В субботу утром я встречаюсь с «Алыми сердцами», мы идем по улице и высматриваем, кого бы победить в футбол. Ребята опять ворчат, что сердца сделаны из платья.

— Не хотите играть в футбол, топайте домой и играйте в куколки с сестрами, — говорит им Билли.

На поле в Баллинакарре какие-то мальчишки гоняют мяч, и Билли зовет их сыграть с нами. У них восемь игроков, а у нас семь, но мы не спорим, потому что у одного их парня глаза нет, и Билли говорит нам обходить его с той стороны, где он не видит.
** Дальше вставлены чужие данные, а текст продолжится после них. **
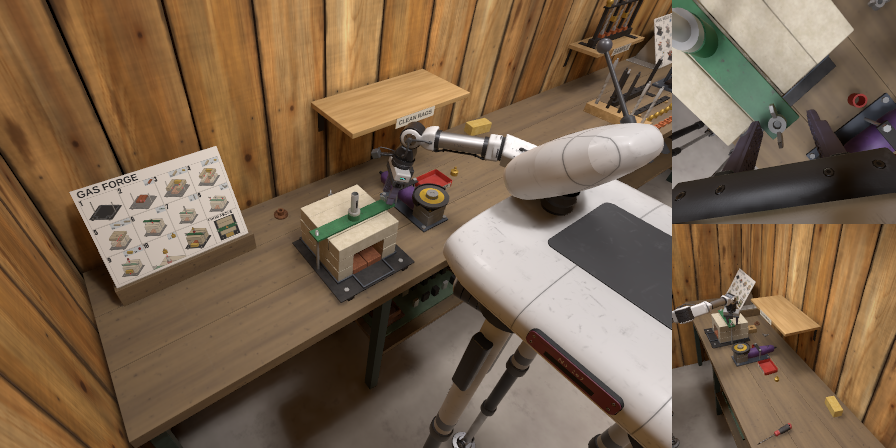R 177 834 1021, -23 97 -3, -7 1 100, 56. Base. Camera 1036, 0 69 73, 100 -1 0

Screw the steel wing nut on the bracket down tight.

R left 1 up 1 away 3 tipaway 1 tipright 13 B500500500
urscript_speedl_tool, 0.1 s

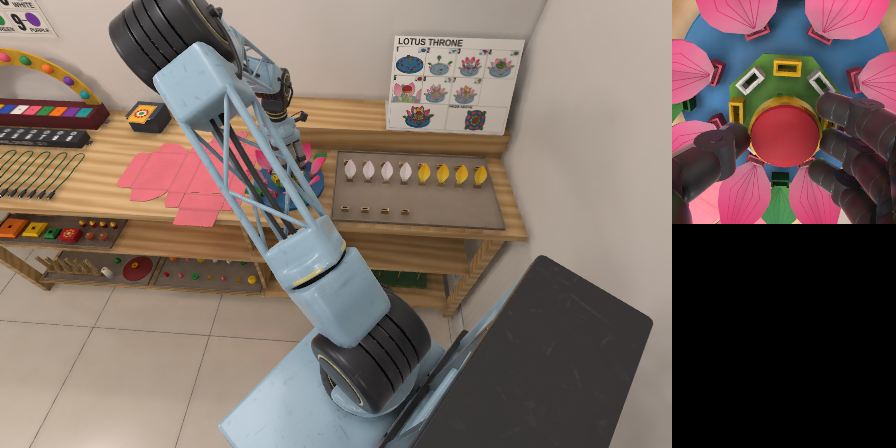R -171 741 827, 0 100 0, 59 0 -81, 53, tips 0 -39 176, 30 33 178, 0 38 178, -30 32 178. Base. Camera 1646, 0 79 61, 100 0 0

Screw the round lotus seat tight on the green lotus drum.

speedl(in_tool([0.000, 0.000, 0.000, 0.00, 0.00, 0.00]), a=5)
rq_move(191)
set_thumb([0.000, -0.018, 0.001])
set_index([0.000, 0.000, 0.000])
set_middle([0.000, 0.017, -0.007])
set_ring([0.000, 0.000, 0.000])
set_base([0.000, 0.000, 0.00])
— А у нас Фрэнки почти слепой, — сообщает Билли. — У него оба глаза болят, а это еще хуже.

Те мальчишки одеты как положено: в сине-белые свитера, белые шорты и настоящие футбольные бутсы.

— Ну и вид у вас, — усмехается один из противников, и Мэйлахи лезет драться, так что нам приходится держать его за руки.
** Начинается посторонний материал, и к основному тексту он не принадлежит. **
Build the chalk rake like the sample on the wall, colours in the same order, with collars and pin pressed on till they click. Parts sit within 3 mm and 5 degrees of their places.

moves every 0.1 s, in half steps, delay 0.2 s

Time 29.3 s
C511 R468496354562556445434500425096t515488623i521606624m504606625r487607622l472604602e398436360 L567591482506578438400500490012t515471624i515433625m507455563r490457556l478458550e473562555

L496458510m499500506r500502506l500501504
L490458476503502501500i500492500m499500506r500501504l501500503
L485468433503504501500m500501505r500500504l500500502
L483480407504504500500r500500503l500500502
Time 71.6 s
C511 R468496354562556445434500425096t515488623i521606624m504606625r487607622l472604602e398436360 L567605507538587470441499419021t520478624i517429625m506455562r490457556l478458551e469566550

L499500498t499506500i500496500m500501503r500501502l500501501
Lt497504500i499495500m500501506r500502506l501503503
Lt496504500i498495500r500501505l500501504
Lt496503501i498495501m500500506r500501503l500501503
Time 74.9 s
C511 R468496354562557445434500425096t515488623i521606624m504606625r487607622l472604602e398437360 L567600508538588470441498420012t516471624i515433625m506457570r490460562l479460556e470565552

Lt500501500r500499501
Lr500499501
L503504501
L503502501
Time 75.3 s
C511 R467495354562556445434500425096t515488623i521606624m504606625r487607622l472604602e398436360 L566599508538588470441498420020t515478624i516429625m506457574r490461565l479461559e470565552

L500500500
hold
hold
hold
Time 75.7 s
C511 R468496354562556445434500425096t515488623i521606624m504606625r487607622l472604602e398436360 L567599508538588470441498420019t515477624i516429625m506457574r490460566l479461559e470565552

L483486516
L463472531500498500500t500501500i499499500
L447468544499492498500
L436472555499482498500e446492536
Мы соглашаемся на полчаса игры, потому что потом у ребят из Баллинакарры ленч. Ишь ты, ленч. У всех обед, а у них ленч. Если никто за полчаса не забьет, будет ничья. Мы носимся туда-сюда по полю, и наконец Билли перехватывает передачу, бежит к воротам так быстро и ловко, что никто не может его догнать, и забивает гол. Время почти вышло, баллинакаррские просят еще полчаса, и к концу второго получаса забивают гол. Потом мяч выкатывается за поле. Теперь он наш. Билли стоит на боковой линии, держа мяч над головой, и делает вид, что смотрит на Мэйлахи, но подает мне, и для меня теперь в целом мире существует только мяч. Он подкатывается прямо к моей ноге, так что мне остается только податься чуть влево и отправить мяч прямиком в ворота. Голова у меня наполняется каким-то белым светом, будто я в рай попал. Я «парю» над полем, а потом «Алые сердца» дружно хлопают меня по спине и хвалят:

— Отличный гол, Фрэнки, и ты тоже молодец, Билли.
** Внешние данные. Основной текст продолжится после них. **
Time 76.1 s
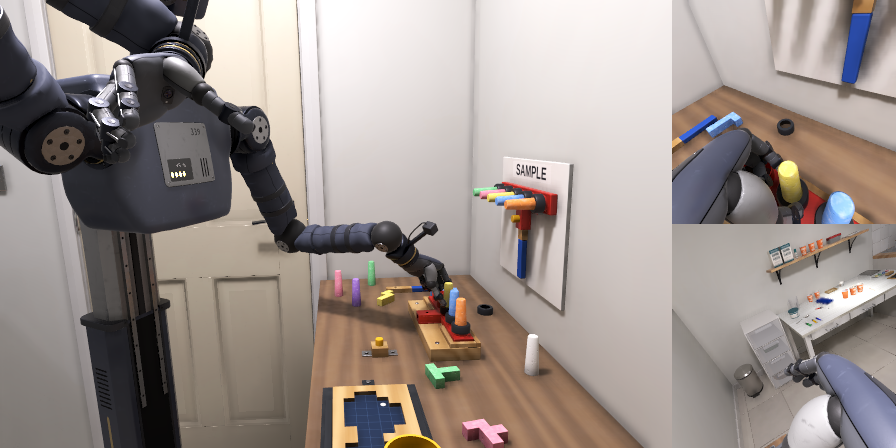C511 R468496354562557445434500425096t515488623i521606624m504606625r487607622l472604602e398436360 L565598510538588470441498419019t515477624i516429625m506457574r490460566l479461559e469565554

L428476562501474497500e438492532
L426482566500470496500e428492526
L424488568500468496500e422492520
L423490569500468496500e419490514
Мы возвращаемся по О’Коннелл-авеню, и я все думаю о том, как мяч подкатился мне прямо к ноге. Не иначе сам Бог послал или Пресвятая Дева Мария, а они никогда бы такого не сделали для того, кто родился не вовремя и обречен на адские муки. Теперь я всю свою жизнь буду помнить этот пас от Билли Кэмпбелла и этот гол.

* * *

Мама встречает Брайди Хэннон с матерью, и те говорят ей, что у мистера Хэннона с ногами совсем плохо. Бедняга с утра до вечера развозит на огромной телеге уголь и торф со складов на Док-роуд, а после такого сущее мучение на велосипеде домой добираться. Платят ему за работу с восьми утра до полшестого вечера, а ведь упряжь готовить надо задолго до восьми и в стойло коня отводить после половины шестого. С телеги этой то слезь, то залезь обратно, мешки погрузи да разгрузи да еще следи, чтоб бинты на ногах весь день продержались, а то грязь в раны попадет. Вот повязки и прилипают намертво, потом отдирать дома приходится. Миссис Хэннон промывает раны теплой водой с мылом, мазь накладывает и перевязывает чистыми бинтами. Новые каждый день покупать не на что, а старые-то уж вконец застиранные.

Мама советует сводить мистера Хэннона к врачу.

— Да уж сто раз ходил, толку-то. Велят ногам отдых дать и все. А какой тут отдых, коли работать надо? Жить-то на что?

Мама говорит, что Брайди могла бы подыскать себе работу, но та обижается, мол, ты же знаешь, Анджела, у меня легкие слабые, а еще ревматическая лихорадка была и я чуть не умерла, мне поберечься надо.

Мама часто говорит про Брайди с ее слабыми легкими и ревматизмом, мол сидит часами, на болячки жалуется, однако ж дымит как паровоз.

— Очень сочувствую, что легкие у тебя слабые и что отец твой так страдает, — жалеет ее мама.

— Джону, бедняге, день ото дня все хуже, — сокрушается миссис Хэннон. — А что, миссис Маккорт, может, твой старшенький Фрэнк поездил бы с ним, помог с мешками хоть несколько часов в неделю? Нам, правда, помощник не по карману, но шиллинг другой Фрэнки бы заработал, а Джон бы ноги больные меньше утруждал.

— Не знаю, — отвечает мама. — Фрэнку ведь только одиннадцать, он тифом переболел, и для глаз пыль угольная вредна.

— Да он же на воздухе будет, а свежий воздух шибко полезен для больных глаз и после тифа, верно, Фрэнки? — говорит Брайди.

— Верно, Брайди.

Мне до смерти хочется разъезжать с мистером Хэнноном на огромной телеге, будто я взрослый рабочий человек. Если у меня хорошо будет получаться, может, мне вообще разрешат больше в школу не ходить, но тут мама как раз говорит:

— Ну, пусть ездит, только когда школы нет, в субботу утром например.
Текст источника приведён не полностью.